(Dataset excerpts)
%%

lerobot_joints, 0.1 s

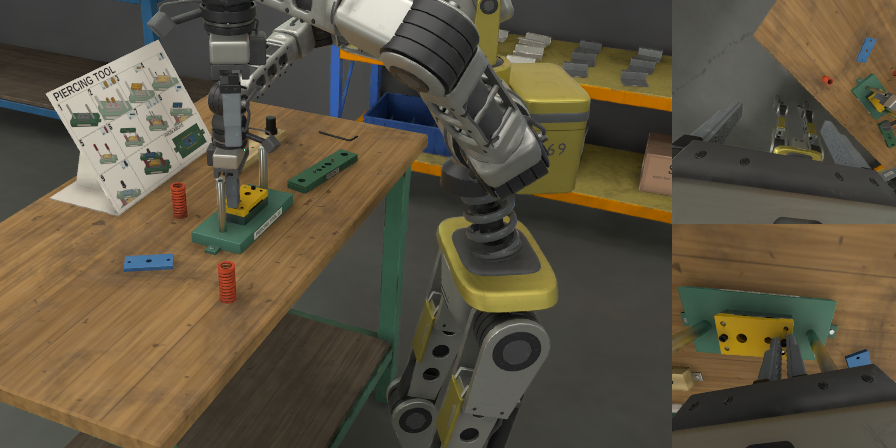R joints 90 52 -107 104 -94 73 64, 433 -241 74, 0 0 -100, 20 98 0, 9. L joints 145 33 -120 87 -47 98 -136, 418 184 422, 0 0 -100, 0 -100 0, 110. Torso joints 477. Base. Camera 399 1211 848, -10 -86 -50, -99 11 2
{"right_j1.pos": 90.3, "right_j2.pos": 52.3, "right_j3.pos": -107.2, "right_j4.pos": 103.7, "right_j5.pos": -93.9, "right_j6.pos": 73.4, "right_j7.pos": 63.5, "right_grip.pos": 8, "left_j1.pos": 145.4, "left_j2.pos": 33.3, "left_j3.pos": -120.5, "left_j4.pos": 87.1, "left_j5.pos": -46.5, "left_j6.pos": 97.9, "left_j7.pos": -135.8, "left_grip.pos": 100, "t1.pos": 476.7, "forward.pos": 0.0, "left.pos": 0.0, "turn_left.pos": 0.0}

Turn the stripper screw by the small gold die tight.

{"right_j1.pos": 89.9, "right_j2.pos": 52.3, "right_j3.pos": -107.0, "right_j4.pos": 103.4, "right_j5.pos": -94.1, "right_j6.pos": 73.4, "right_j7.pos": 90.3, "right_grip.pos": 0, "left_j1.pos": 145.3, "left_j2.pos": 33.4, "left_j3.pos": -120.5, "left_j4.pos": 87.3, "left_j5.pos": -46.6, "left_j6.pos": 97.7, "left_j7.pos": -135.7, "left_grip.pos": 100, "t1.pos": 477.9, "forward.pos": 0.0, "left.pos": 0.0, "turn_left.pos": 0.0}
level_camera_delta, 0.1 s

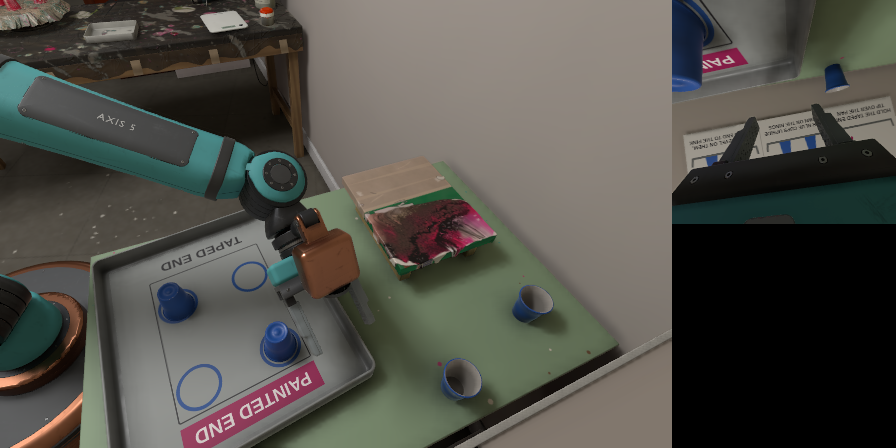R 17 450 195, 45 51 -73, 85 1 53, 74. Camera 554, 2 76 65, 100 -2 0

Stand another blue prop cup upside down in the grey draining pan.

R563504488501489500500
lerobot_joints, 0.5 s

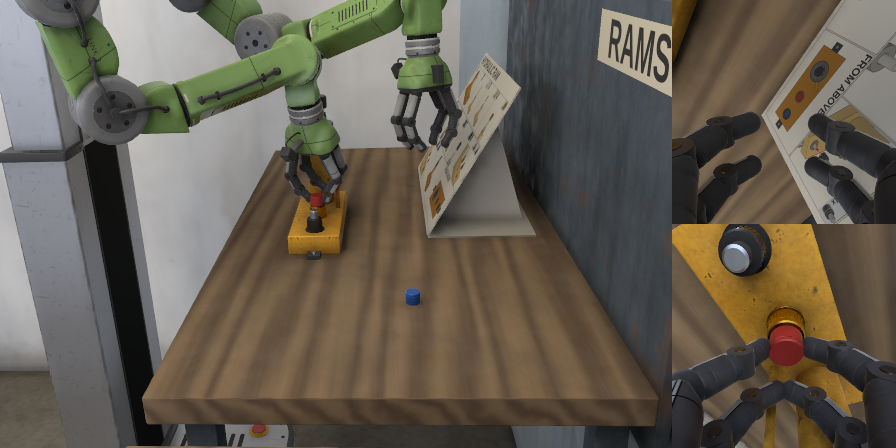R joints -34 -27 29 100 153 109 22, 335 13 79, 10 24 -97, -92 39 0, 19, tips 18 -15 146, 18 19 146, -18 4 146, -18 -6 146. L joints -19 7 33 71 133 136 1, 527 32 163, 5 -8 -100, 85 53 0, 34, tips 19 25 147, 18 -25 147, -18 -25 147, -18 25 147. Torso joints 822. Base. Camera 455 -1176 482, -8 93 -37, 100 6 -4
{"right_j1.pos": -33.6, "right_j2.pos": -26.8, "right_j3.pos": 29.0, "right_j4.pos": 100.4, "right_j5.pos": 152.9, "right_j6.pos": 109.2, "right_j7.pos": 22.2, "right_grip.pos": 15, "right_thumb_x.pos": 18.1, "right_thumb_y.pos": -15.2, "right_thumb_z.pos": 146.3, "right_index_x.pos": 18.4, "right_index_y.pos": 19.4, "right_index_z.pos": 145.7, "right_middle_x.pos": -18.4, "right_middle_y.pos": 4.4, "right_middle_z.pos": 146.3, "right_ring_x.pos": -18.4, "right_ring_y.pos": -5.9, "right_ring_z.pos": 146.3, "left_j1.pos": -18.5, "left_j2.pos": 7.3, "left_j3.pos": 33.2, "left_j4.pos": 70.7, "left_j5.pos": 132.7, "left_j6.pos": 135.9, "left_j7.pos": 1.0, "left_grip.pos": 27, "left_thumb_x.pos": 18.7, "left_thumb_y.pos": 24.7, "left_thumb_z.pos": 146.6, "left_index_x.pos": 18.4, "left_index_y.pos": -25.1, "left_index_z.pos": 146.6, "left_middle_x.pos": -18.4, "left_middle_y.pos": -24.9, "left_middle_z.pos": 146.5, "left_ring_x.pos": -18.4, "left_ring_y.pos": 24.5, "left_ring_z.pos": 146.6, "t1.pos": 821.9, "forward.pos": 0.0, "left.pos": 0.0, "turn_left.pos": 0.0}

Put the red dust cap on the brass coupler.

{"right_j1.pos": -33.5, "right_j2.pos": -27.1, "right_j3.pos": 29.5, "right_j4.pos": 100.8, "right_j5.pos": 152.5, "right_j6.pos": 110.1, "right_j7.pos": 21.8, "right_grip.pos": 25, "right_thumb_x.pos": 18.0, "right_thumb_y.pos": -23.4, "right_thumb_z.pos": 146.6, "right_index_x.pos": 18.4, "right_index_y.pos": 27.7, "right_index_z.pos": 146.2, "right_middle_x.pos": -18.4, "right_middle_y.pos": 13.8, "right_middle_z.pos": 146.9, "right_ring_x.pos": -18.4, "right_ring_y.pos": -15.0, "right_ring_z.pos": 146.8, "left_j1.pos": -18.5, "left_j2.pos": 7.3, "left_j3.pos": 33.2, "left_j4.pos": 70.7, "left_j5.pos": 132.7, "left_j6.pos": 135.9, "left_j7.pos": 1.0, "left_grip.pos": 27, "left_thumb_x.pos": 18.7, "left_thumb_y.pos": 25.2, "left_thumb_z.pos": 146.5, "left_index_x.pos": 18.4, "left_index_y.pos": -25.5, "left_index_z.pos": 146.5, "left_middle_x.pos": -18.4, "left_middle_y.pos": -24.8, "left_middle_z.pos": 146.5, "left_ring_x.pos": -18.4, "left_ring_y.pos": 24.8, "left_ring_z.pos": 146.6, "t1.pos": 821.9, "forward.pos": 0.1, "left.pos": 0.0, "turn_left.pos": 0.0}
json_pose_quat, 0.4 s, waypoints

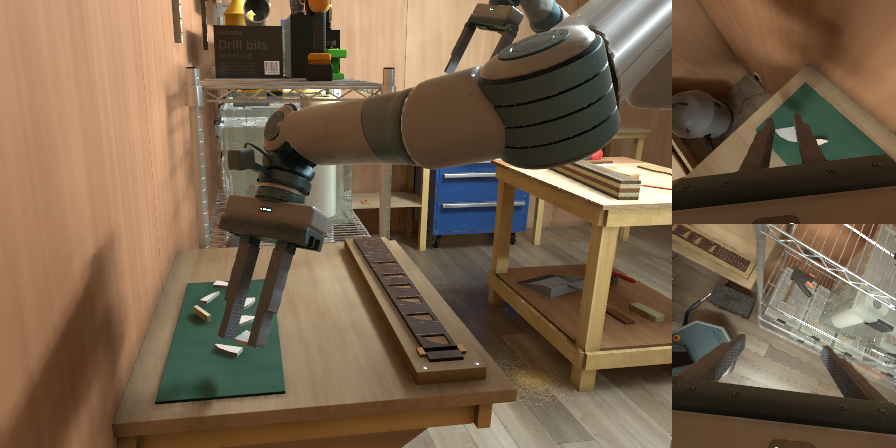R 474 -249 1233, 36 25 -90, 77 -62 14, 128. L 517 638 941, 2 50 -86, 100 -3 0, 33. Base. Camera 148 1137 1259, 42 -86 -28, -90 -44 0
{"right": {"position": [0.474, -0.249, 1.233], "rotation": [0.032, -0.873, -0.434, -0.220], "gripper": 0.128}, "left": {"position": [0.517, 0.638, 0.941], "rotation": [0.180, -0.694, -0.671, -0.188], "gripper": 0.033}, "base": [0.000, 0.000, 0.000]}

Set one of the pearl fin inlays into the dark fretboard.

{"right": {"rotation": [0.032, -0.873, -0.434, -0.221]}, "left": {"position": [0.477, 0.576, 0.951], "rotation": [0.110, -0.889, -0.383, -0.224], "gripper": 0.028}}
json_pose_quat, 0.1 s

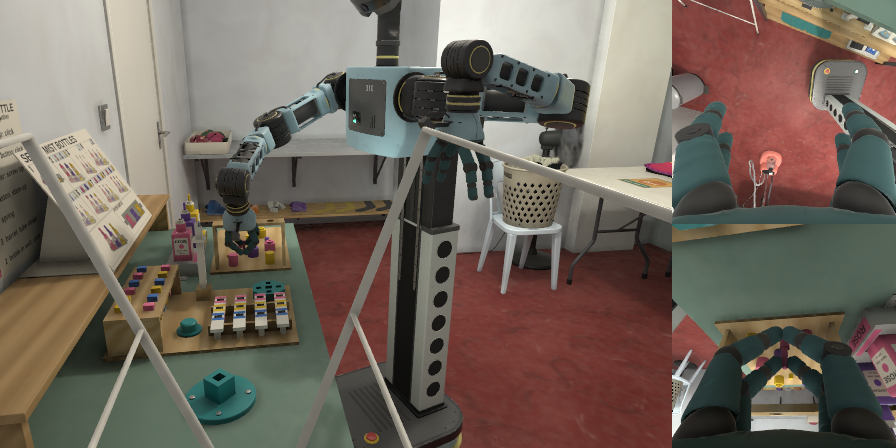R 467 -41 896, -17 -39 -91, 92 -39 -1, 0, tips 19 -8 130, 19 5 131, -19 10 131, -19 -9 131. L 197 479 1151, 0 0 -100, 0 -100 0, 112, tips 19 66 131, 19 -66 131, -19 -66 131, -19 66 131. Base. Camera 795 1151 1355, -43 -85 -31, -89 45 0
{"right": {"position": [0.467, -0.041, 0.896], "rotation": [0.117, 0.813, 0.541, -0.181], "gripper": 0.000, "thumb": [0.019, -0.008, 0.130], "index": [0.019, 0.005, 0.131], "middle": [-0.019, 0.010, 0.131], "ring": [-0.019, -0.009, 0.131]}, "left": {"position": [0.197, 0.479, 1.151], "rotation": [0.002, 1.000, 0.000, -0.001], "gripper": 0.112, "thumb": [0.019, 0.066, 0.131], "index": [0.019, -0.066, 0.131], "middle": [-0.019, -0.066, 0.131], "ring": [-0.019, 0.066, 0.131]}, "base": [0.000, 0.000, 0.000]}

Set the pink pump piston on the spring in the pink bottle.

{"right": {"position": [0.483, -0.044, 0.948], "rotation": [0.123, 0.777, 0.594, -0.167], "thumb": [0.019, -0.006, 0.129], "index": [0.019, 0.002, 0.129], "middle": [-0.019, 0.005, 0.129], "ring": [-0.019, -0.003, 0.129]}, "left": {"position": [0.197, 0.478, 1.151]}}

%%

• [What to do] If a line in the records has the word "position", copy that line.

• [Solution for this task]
{"right": {"position": [0.474, -0.249, 1.233], "rotation": [0.032, -0.873, -0.434, -0.220], "gripper": 0.128}, "left": {"position": [0.517, 0.638, 0.941], "rotation": [0.180, -0.694, -0.671, -0.188], "gripper": 0.033}, "base": [0.000, 0.000, 0.000]}
{"right": {"rotation": [0.032, -0.873, -0.434, -0.221]}, "left": {"position": [0.477, 0.576, 0.951], "rotation": [0.110, -0.889, -0.383, -0.224], "gripper": 0.028}}
{"right": {"position": [0.467, -0.041, 0.896], "rotation": [0.117, 0.813, 0.541, -0.181], "gripper": 0.000, "thumb": [0.019, -0.008, 0.130], "index": [0.019, 0.005, 0.131], "middle": [-0.019, 0.010, 0.131], "ring": [-0.019, -0.009, 0.131]}, "left": {"position": [0.197, 0.479, 1.151], "rotation": [0.002, 1.000, 0.000, -0.001], "gripper": 0.112, "thumb": [0.019, 0.066, 0.131], "index": [0.019, -0.066, 0.131], "middle": [-0.019, -0.066, 0.131], "ring": [-0.019, 0.066, 0.131]}, "base": [0.000, 0.000, 0.000]}
{"right": {"position": [0.483, -0.044, 0.948], "rotation": [0.123, 0.777, 0.594, -0.167], "thumb": [0.019, -0.006, 0.129], "index": [0.019, 0.002, 0.129], "middle": [-0.019, 0.005, 0.129], "ring": [-0.019, -0.003, 0.129]}, "left": {"position": [0.197, 0.478, 1.151]}}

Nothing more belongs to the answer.